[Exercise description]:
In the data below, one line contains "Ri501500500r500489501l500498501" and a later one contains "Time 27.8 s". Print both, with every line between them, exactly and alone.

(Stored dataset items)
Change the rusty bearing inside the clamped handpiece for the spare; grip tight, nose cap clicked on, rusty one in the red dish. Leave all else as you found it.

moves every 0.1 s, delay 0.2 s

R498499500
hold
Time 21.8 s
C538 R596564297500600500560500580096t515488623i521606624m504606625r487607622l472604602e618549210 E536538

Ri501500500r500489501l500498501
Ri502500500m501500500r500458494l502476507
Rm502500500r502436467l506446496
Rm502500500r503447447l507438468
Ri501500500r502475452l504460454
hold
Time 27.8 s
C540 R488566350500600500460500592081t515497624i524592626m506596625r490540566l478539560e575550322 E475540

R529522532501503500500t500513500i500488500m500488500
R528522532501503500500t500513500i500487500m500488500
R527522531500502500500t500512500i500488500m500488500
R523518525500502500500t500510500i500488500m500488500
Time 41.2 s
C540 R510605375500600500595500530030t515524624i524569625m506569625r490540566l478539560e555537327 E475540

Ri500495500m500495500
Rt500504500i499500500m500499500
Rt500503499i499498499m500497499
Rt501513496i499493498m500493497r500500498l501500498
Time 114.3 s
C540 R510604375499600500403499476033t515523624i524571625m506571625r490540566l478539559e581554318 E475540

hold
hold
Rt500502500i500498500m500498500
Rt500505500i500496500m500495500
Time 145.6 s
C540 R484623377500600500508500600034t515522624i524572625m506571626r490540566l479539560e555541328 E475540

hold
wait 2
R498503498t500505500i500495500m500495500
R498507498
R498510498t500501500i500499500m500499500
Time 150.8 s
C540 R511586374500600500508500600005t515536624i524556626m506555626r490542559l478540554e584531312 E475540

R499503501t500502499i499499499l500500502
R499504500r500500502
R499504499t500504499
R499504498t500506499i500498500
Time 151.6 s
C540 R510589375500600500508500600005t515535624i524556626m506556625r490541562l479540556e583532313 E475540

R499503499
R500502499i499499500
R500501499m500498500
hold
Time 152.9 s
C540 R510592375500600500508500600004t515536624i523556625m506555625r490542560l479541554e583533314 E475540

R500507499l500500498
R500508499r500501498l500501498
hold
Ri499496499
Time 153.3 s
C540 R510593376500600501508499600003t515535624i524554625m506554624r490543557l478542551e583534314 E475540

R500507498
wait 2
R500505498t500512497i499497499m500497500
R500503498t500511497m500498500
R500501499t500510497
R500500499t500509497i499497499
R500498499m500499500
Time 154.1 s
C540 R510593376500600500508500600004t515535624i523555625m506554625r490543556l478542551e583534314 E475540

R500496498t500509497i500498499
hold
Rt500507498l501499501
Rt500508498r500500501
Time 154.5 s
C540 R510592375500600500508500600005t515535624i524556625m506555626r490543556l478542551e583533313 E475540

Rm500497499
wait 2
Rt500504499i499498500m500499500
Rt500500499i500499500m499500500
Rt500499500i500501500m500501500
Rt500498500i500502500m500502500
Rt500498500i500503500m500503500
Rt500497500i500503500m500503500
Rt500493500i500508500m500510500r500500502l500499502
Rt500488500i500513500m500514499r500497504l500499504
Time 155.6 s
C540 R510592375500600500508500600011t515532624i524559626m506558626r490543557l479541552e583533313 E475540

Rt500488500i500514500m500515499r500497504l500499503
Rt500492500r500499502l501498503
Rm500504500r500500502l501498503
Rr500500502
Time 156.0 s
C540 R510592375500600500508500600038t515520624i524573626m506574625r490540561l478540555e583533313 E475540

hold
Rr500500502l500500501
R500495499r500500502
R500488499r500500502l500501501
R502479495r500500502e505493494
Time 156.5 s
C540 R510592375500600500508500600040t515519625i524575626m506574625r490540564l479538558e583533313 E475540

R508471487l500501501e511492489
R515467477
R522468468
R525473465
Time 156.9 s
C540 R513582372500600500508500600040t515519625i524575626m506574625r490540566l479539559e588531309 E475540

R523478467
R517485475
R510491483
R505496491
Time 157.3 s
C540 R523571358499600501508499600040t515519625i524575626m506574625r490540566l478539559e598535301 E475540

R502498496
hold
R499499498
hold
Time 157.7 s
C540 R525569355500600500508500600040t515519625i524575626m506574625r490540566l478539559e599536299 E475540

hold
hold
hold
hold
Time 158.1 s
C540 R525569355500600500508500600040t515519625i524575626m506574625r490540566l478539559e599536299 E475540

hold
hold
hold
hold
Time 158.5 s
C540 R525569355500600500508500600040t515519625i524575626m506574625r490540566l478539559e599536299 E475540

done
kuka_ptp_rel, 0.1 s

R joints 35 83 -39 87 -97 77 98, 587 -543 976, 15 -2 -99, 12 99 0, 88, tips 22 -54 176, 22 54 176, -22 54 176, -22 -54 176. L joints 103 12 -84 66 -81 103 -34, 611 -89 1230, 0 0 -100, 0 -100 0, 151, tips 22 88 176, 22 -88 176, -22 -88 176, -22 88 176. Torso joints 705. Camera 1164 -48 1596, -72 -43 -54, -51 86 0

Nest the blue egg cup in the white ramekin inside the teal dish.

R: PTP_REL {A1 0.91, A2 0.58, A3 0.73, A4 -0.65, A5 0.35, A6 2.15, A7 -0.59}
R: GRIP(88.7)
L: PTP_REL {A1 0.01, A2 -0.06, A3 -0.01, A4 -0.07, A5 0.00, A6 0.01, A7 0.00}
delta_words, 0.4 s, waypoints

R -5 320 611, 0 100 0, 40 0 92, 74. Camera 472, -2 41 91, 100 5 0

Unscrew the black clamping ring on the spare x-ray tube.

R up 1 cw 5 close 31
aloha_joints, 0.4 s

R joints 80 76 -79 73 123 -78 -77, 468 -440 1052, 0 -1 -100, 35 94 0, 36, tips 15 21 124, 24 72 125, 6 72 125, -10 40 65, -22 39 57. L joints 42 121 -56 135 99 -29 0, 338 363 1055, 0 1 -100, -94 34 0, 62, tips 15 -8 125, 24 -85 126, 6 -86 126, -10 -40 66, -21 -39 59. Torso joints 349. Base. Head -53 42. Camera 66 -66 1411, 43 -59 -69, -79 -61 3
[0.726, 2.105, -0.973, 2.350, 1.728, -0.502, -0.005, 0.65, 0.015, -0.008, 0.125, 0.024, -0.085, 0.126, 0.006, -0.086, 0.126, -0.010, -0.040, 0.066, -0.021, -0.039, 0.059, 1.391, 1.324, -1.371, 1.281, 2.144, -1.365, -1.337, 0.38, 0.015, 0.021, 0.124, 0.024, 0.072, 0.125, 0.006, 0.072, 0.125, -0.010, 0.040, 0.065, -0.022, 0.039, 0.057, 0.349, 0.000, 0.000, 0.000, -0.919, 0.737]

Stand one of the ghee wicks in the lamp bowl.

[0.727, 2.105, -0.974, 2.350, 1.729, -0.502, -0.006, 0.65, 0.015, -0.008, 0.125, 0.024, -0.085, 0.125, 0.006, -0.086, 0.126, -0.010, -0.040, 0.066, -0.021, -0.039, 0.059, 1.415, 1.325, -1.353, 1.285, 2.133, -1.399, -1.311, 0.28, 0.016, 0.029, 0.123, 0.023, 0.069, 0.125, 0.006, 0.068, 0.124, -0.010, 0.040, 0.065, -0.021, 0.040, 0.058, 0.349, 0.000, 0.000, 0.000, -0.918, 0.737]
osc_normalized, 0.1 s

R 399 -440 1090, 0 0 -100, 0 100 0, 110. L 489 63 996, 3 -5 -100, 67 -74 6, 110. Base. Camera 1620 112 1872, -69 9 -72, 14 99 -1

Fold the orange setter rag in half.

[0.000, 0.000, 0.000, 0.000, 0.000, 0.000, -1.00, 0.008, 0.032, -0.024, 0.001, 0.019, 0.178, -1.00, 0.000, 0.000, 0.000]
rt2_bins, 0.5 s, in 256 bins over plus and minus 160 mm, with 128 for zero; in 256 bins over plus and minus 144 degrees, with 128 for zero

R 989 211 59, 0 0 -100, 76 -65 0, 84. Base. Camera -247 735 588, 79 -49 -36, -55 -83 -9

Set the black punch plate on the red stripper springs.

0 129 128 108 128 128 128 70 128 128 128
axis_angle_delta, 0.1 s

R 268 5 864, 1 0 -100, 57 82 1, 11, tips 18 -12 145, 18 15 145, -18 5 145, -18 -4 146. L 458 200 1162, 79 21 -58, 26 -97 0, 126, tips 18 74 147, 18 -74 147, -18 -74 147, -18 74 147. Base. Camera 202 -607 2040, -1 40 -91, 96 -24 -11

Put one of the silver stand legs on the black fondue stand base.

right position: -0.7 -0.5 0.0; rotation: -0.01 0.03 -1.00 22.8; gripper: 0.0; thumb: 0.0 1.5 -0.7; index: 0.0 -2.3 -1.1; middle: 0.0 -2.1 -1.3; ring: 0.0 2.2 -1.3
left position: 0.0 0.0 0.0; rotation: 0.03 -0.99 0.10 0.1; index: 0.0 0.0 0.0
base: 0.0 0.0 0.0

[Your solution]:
Ri501500500r500489501l500498501
Ri502500500m501500500r500458494l502476507
Rm502500500r502436467l506446496
Rm502500500r503447447l507438468
Ri501500500r502475452l504460454
hold
Time 27.8 s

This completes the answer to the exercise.